Du paiement des droits de douane

Les 10 copies des droits ainsi établis s’envoient dans les différents bureaux, et aucun marchand n’achète aucune marchandise avant que d’aller voir de combien elle est grevée de ces droits arbitrairement établis ; de là la différence des prix qu’on obtient pour des objets de même nature. L’Européen, qui n’entend point la langue et ne connaît pas les usages, ignore tout cela, et il est tout étonné de ne pouvoir vendre sa marchandise au même prix que tel autre qui en avait de la même espèce, mais comme je l’ai déjà dit, c’est toujours le Chinois, acheteur ou vendeur, qui paie les droits, ce qui ôte à l’Européen tout moyen d’obtenir justice, lors même qu’il aurait celui de se plaindre. Chaque factorerie et même chaque vaisseau est obligé d’avoir un interprète. Il sert d’intermédiaire entre les Européens et les douanes chinoises, c’est lui qui est chargé de toutes les demandes de permission de mise à terre ou d’embarquement des marchandises. Il connaît les formes et les usages et sert d’espion, que les Européens payent d’un bon salaire. Il a aussi sa responsabilité qui lui vaut souvent quelques corrections « paternelles », mais c’est une place lucrative. Les mêmes formes s’emploient lorsque l’on charge le navire, et que l’on embarque les marchandises de retour, mais comme ce sont tous des objets bien connus, ainsi que leur poids, leur nombre, etc., l’arbitraire et les vexations ont moins de prise. Lorsque la cargaison est embarquée et le vaisseau prêt à partir, on demande la permission de mettre à la voile, elle ne s’obtient que lorsque tous les droits ont été payés par le fiador, et lorsque toutes les vexations qui tiennent aux douanes ont été exercées, c’est pour cela qu’elle se fait souvent attendre des semaines au grand détriment des Européens.

Vous voyez par les entraves, les longueurs qu’on a mises aux relations commerciales entre les Européens et les Chinois, que les premiers sont dans une entière dépendance des derniers, mais sans qu’ils puissent dire positivement en quoi et comment ils sont gênés et vexés qui d’ailleurs auraient de la peine à se faire entendre et qui n’ont jamais eu de bons résultats.
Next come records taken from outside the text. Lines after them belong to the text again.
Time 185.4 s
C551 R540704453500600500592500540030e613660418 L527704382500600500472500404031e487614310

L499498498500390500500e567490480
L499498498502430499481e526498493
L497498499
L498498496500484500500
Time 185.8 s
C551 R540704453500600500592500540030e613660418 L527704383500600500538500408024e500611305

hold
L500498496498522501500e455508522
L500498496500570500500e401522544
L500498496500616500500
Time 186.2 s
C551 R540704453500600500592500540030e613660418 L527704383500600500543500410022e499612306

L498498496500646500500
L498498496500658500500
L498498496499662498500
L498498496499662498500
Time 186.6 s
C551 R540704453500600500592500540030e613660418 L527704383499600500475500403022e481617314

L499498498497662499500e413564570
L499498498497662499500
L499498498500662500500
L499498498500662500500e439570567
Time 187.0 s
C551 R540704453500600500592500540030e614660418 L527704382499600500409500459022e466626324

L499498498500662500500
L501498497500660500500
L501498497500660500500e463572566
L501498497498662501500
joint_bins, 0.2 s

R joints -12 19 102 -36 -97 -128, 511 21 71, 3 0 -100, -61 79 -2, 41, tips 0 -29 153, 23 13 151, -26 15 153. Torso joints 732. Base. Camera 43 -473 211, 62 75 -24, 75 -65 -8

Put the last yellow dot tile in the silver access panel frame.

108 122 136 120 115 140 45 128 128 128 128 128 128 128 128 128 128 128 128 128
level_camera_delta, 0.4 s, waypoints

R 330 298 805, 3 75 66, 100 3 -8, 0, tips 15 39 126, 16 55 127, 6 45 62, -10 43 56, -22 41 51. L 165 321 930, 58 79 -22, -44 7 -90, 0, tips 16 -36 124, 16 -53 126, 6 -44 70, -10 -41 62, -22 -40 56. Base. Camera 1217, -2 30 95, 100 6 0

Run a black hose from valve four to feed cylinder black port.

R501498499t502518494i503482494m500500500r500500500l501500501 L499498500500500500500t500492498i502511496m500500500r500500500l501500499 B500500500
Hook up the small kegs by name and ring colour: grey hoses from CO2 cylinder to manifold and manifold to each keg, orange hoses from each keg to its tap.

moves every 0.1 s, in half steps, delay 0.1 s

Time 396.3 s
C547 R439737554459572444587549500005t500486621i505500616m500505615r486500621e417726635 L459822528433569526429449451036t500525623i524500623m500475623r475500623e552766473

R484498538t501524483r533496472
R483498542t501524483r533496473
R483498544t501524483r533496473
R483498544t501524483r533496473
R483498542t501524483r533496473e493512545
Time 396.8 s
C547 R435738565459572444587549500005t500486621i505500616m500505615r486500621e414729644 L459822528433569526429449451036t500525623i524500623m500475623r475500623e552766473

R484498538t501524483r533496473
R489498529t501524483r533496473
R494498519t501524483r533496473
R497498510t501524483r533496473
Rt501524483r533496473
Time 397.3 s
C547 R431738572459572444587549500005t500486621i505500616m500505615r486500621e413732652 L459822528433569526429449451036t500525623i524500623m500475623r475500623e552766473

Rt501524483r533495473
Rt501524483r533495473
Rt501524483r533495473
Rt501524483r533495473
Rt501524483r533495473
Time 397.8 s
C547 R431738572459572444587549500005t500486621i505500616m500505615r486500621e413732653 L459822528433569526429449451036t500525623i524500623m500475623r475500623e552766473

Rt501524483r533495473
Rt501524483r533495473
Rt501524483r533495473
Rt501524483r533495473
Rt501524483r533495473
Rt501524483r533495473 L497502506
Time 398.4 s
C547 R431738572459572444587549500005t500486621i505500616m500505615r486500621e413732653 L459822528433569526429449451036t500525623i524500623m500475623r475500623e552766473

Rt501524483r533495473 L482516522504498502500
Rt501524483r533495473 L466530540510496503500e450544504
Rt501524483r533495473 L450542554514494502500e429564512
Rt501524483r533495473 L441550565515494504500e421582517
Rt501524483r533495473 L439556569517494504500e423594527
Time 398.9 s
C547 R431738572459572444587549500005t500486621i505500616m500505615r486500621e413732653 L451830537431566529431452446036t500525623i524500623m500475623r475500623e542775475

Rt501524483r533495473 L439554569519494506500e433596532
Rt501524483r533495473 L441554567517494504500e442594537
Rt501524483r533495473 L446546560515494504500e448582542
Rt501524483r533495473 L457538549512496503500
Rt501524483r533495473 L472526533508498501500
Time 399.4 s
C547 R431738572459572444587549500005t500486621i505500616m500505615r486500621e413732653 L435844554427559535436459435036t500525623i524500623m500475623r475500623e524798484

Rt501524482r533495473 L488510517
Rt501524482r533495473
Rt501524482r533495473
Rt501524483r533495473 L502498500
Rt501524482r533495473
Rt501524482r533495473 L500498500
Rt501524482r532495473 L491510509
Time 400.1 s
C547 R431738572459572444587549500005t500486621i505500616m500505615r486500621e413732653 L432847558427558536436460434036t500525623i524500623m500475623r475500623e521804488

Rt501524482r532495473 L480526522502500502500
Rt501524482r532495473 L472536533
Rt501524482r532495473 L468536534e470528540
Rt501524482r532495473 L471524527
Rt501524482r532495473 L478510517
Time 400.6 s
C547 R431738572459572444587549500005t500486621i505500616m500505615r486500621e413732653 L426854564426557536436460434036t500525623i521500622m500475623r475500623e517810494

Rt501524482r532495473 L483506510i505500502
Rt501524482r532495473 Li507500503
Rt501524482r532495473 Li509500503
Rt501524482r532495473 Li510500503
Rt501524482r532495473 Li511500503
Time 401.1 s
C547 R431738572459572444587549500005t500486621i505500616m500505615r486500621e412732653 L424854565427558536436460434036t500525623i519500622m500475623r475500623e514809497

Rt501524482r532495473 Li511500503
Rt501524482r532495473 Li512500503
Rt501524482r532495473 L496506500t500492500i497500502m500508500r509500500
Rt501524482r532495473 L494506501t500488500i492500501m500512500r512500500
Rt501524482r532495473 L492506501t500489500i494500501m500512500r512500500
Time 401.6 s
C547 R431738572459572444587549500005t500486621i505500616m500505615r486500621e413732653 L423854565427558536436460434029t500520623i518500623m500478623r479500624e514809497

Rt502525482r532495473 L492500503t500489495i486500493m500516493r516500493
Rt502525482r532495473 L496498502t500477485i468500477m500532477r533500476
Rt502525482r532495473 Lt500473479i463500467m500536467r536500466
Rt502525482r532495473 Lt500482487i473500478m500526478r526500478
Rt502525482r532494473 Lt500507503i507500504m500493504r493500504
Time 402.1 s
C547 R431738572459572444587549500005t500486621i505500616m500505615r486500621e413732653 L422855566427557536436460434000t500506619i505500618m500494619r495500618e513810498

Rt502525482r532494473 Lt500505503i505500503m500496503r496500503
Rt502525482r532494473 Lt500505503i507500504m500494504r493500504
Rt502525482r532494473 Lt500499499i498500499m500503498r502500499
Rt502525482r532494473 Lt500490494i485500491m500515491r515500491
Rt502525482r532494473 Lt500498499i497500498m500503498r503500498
Il est certain que l’on pourrait établir des relations plus utiles et plus agréables aux deux peuples, mais lorsqu’on conçoit la jalousie et la crainte que le gouvernement a des Européens, on trouvera qu’il est difficile d’imaginer un système plus adroit, et qui remplisse aussi bien le but de tenir les Européens toujours à l’écart, et dans la plus grande dépendance.